While best known for his prolific stage work, blond, somewhat diminutive British actor Tom Hollander has also offered memorable supporting turns in film and on television. Possessing a sort of angelic quality that adds the dimension of spoiled innocence to his often sinister or nasty roles, the actor made a memorable film debut in 1996's "Some Mother's Son", portraying a cold and contemptible Thatcherite in this fact-based tale about the hunger strike protest launched by IRA prisoners in troubled Northern Ireland. That same year, he was featured in the more lighthearted "True Blue", another true story, this about a 1987 Oxford University boat race. After gracing the small screen as Saffron's insufferably controlling fiancé Paolo in the 1997 TV-movie "Absolutely Fabulous: The Last Shout" (BBC and Comedy Central), Hollander went on to deliver another enjoyable scene-stealing turn as a flamboyant gay man carrying on a strange, secret affair with a real estate agent in Rose Troche's "Bedrooms and Hallways" (1998). A small independent film, it played the festival circuit but failed to find much support in its theatrical release, doing little to raise the actor's profile despite his outstanding work. Similarly, the romantic comedy "Martha - Meet Frank, Daniel & Laurence" (1998, released in the USA as "The Very Thought of You" in 1999) proved a moderate success in his homeland but was quickly relegated to the video shelves in America. Still, Hollander acquitted himself as another larger-than-life character, the wealthy music executive Daniel. He followed with yet another strong supporting role in Ben Elton's "Maybe Baby" (lensed 1999), starring Hugh Laurie and Joely Richardson as a screenwriter and his wife attempting to conceive.

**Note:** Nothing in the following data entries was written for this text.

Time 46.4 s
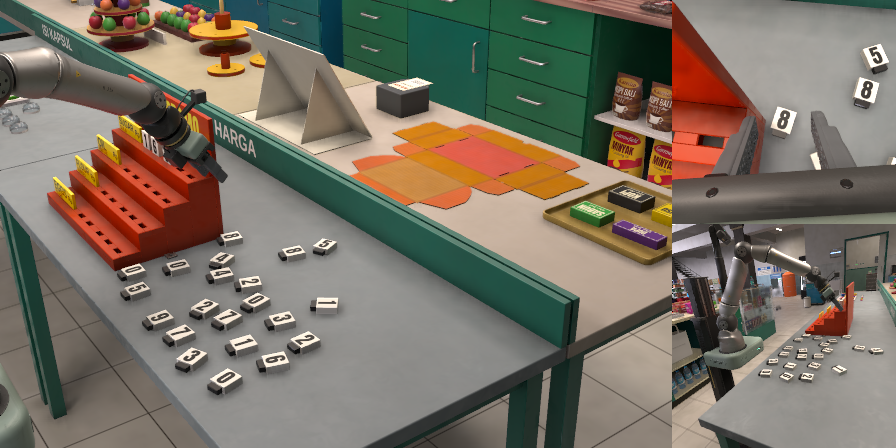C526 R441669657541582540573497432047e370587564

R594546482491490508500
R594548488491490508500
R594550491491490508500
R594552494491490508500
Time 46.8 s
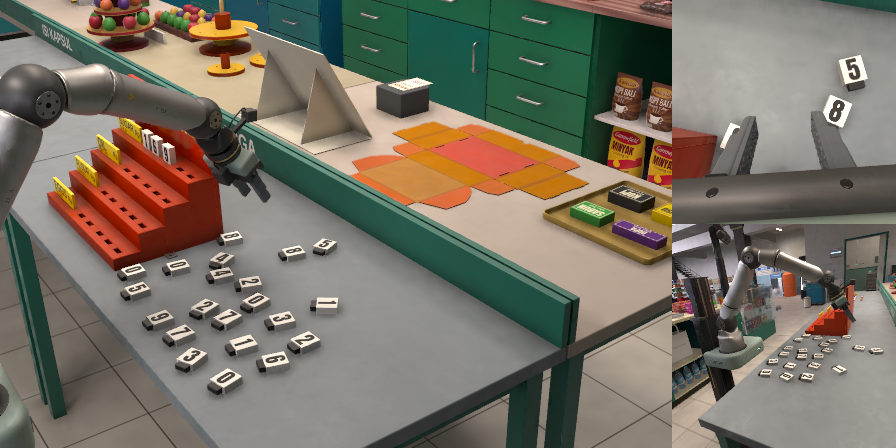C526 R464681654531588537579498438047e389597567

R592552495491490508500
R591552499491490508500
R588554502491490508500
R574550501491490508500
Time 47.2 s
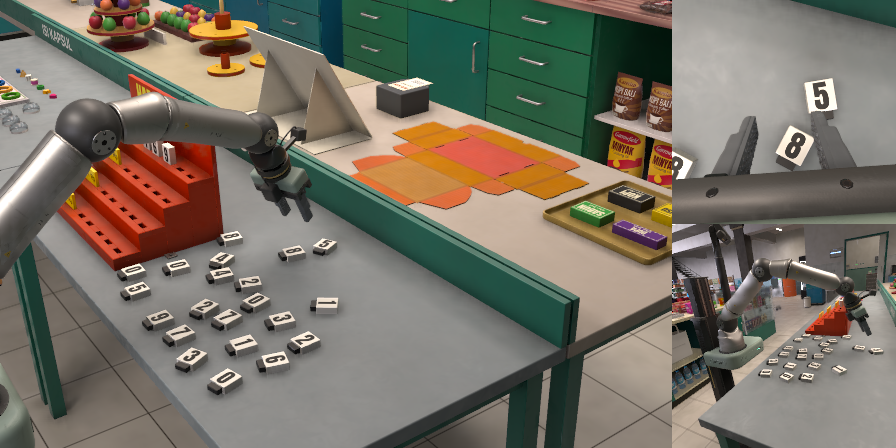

A contemporary of Sam Mendes at Cambridge University, Hollander worked with the famed theater director at the groundbreaking Donmar Warehouse. His notable stage credits have included an appearance in "The Threepenny Opera", and starring turns in Almeida productions of "Tartuffe" (1996) and "The Government Inspector" (1997). Jez Butterworth's play "Mojo" added yet another baby-faced psychopath to the actor's resume. Critics were divided over Hollander's interpretation of Lord Alfred Douglas in David Hare's controversial portrait of the betrayal of Oscar Wilde, "The Judas Kiss" (1998). Originating the part at the Almeida opposite Liam Neeson, he found the requisite arrogance in the role but many British reviewers felt he lacked the necessary charm. Broadway audiences and critics, however, were less harsh in their evaluation, recognizing that the cherubic actor was adding yet another monster to his gallery of stage roles. Back in the feature world, Hollander had a supporting role in the period comedy, “The Clandestine Marriage” (1999), then played a homosexual restaurant owner who begins a romance with a high-spirited young woman after losing his male lover in the British comedy, “The Lawless Heart” (2001).

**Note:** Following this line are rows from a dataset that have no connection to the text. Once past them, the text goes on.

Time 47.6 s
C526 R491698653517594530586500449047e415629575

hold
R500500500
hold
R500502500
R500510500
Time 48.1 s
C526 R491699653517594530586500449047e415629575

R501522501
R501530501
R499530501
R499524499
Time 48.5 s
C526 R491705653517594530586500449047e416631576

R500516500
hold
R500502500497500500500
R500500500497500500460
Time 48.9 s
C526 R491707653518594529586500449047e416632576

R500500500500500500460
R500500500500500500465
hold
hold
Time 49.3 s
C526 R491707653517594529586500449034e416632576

In Robert Altman’s ensemble comedy of upstairs meets downstairs wrapped in a murder mystery, “Gosford Park” (2001), Hollander was on the list of suspects at a British country estate accused of murdering the manor’s patriarch during a weekend of hunting. After a supporting role in “Enigma” (2001), a rather dull period thriller about the cryptologists of Britain’s Bletchley Park who crack the Nazi enigma code, he played Mr. Mantalini in a small screen rendition of Charles Dickens’ “Nicholas Nickleby” (Bravo, 2001). An appearance in Neil LaBute’s uneven period romance “Possession” (2002) was followed by the made-for-TV movie, “Cambridge Spies” (BBC Television, 2003), in which Hollander played Guy Burgess, one of four Cambridge students sent by MI5 to the Soviet Union during World War II as spies to fight the Nazis, only to emerge decades later as loyal Communists. In Masterpiece Theatre’s “The Lost Prince” (BBC, 2004), he played the absentee King George V whose son, Prince John, was never a contender to the throne because of epilepsy.

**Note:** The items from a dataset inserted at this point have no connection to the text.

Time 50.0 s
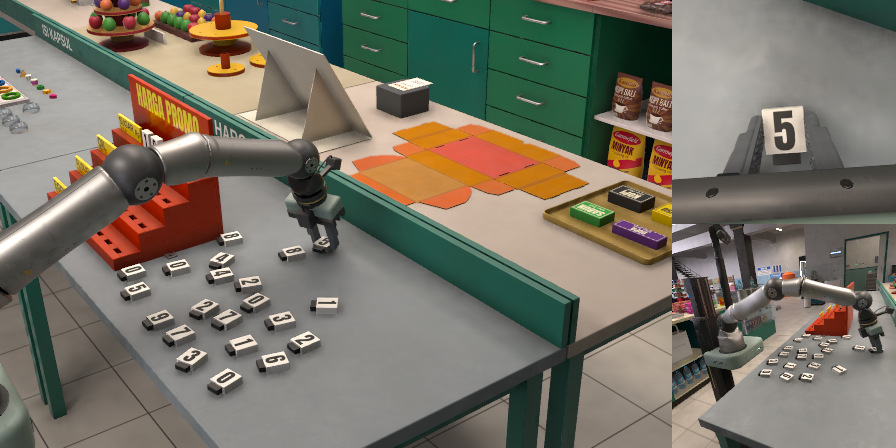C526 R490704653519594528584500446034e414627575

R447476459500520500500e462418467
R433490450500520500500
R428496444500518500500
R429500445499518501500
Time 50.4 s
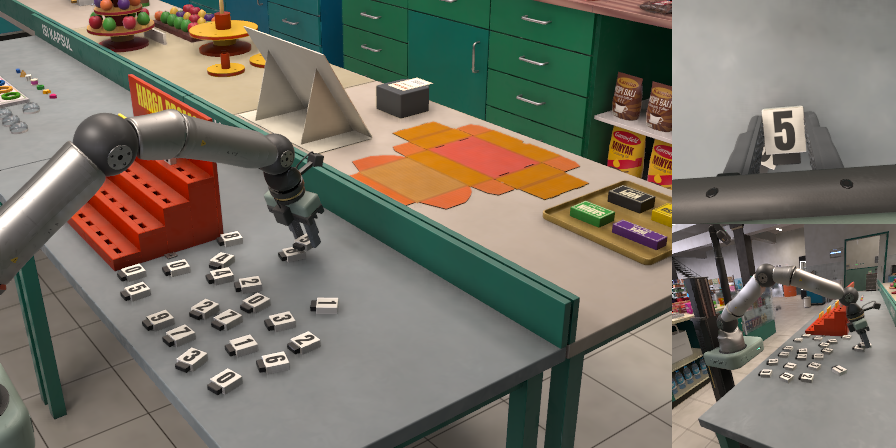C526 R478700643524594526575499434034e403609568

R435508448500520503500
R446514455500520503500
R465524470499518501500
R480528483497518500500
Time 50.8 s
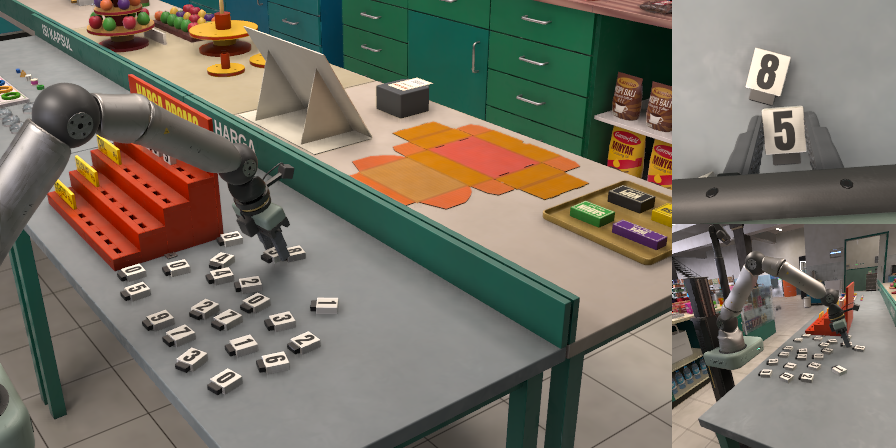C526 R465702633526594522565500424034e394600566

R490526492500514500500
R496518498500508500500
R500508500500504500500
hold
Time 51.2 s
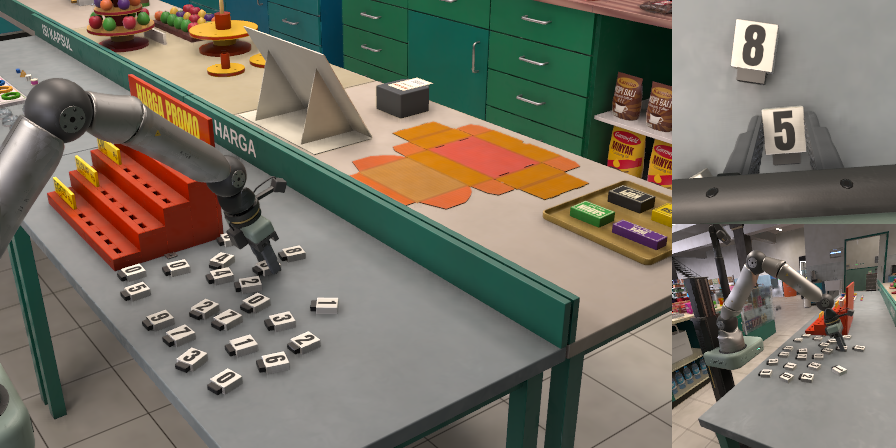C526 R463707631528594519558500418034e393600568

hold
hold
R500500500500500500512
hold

Following a small role in Richard Eyre’s “Stage Beauty” (2004), a period comedy about King Charles II’s decision to allow women to perform onstage in 17th century England, thus putting a former leading lady (Billy Crudup) out of work, Hollander played a tabloid photographer in the cartoonish revenge thriller, “Paparazzi” (2004). He returned to period romance with the critically acclaimed adaptation of Jane Austen’s “Pride and Prejudice” (2005), giving a subtly comic performance as the dull vicar, William Collins, whose betrothal to Charlotte Lucas (Claudie Blakely) comes as a shock to her best friend, Lizzy Bennet (Keira Knightley).